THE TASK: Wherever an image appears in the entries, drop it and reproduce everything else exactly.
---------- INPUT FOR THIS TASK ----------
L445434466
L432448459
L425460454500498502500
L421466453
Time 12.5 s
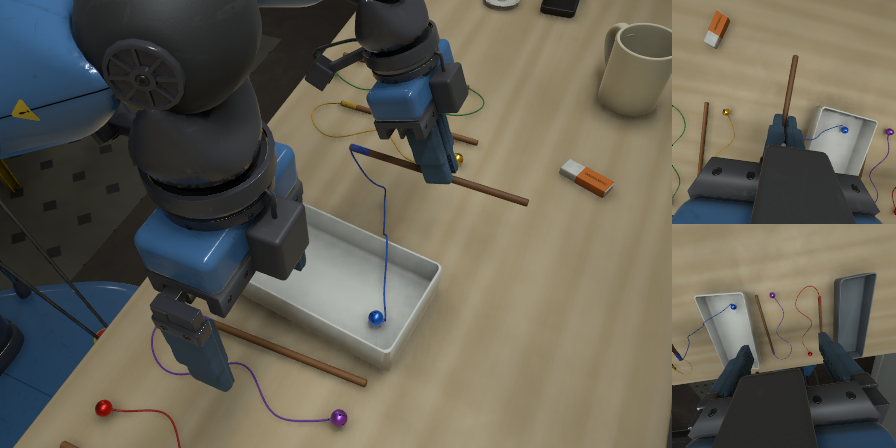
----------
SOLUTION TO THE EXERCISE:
L445434466
L432448459
L425460454500498502500
L421466453
Time 12.5 s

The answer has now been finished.